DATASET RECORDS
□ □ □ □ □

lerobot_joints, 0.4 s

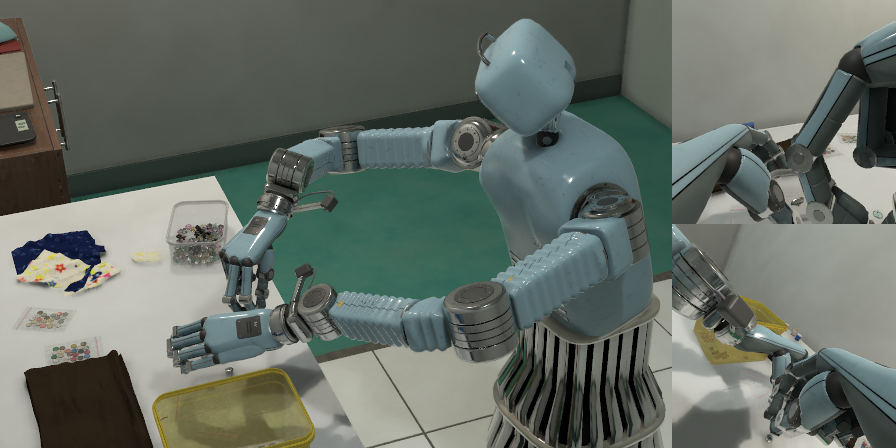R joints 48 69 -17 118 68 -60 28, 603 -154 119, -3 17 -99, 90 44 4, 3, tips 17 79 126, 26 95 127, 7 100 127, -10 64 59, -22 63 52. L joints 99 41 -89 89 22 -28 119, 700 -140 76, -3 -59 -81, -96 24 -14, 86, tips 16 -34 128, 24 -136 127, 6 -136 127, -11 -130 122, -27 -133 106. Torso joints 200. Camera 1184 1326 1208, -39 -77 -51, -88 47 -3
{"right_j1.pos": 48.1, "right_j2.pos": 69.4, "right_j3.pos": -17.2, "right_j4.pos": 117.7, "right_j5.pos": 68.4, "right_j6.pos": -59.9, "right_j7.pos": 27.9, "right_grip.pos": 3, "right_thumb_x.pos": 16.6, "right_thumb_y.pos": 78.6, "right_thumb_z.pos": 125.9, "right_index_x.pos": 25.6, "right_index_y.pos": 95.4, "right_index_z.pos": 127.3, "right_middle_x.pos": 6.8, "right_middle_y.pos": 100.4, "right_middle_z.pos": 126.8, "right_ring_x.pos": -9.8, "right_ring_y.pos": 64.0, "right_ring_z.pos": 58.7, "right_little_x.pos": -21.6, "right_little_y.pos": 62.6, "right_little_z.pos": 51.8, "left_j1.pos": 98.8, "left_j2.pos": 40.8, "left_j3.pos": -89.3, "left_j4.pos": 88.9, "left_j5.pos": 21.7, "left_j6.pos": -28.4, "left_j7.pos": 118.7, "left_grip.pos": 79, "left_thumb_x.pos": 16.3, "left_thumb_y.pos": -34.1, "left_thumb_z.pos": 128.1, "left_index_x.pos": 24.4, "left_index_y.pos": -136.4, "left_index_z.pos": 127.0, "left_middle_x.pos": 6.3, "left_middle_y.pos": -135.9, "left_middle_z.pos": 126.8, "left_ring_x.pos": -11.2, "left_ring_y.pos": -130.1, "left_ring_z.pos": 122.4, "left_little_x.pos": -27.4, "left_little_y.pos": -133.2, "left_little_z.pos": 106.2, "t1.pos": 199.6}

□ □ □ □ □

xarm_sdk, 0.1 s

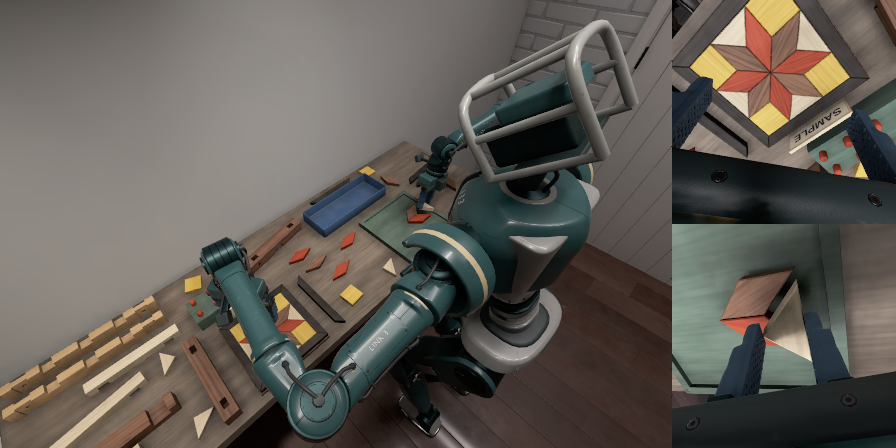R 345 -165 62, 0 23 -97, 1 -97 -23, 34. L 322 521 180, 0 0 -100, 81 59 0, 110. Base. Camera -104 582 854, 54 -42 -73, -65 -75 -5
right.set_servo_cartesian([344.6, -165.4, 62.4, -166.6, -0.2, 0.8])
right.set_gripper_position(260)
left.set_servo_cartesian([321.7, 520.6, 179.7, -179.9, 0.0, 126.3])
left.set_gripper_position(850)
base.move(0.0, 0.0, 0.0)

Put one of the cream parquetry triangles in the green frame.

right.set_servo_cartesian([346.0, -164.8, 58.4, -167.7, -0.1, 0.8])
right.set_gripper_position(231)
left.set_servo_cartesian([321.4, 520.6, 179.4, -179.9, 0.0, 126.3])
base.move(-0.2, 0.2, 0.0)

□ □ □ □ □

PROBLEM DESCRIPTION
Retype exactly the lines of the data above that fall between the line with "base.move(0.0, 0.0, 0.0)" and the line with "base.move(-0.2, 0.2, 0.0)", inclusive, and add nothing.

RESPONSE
base.move(0.0, 0.0, 0.0)

Put one of the cream parquetry triangles in the green frame.

right.set_servo_cartesian([346.0, -164.8, 58.4, -167.7, -0.1, 0.8])
right.set_gripper_position(231)
left.set_servo_cartesian([321.4, 520.6, 179.4, -179.9, 0.0, 126.3])
base.move(-0.2, 0.2, 0.0)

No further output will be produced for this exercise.